Paying for Lab Services Based on Effectiveness

Published May 7, 2008 11:08 AM by Glen McDaniel

In recent years we have heard a lot about evidence-based medicine (EBM). Many physicians practice medicine out of habit; doing what is familiar or what they have been taught. Evidence-based medicine, however, is based on doing what the research shows is most efficacious; despite popular or conventional wisdom. In reality, EBM has been practiced in various ways, such as instituting care maps whereby for example a  patient with chest pain is always given aspirin or clot busters on arrival at the ED, is given an EKG, has cardiac enzymes drawn stat and repeated every 6 hours, starts cardiac rehabilitation within 48 hours of admission and so on.

Laboratory tests have been an integral part of EBM from the beginning (consider HBA1C for all diabetics, using PTT and INR to guide anticoagulant dosages, for example). However, not much has been done in terms of investigating the efficacy of laboratory tests.
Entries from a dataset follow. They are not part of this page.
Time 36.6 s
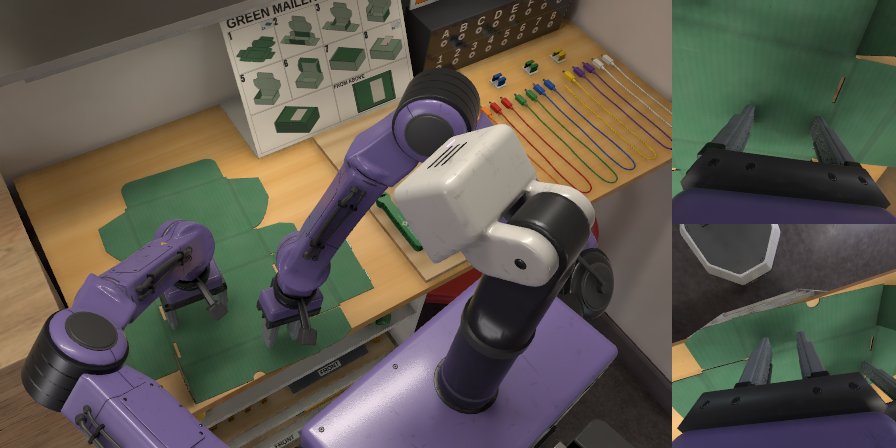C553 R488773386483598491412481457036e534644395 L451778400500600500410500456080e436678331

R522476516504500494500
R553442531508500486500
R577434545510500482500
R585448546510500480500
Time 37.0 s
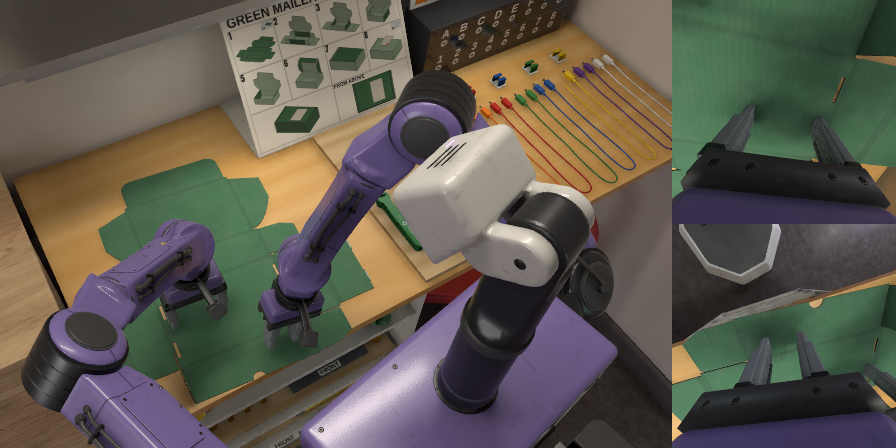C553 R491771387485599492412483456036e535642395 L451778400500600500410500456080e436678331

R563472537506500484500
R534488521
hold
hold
With major payers like managed care plans and Medicare trying to reduce cost at every turn, it is no wonder that they are starting to suggest that reimbursement should be tied to the proven efficacy of lab tests.

Congress is considering several bills that may result in an increase in federal funding for what is termed comparative effectiveness research (CER). If passed, this could have huge implications for how lab testing is used and reimbursed.
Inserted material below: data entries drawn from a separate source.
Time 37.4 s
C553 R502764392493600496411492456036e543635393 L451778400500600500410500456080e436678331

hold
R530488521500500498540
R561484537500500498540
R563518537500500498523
CER is an evidenced-based research tool, which compares different health services or treatment options for the same condition, so healthcare professionals can personalize patient care.
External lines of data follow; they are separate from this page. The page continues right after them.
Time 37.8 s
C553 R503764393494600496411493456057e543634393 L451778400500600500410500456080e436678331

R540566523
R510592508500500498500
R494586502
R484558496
The possible upside is successful CER studies may well provide laboratories with important information for assessing tests and improving test selection. In addition, these studies may provide needed data for new guideline development. However, there are also potential pitfalls associated with CER, such as how payers use the data. Will they use it to restrict coverage or reduce payments for certain tests? If insurers choose this route, what will it mean for clinical laboratories and test developers?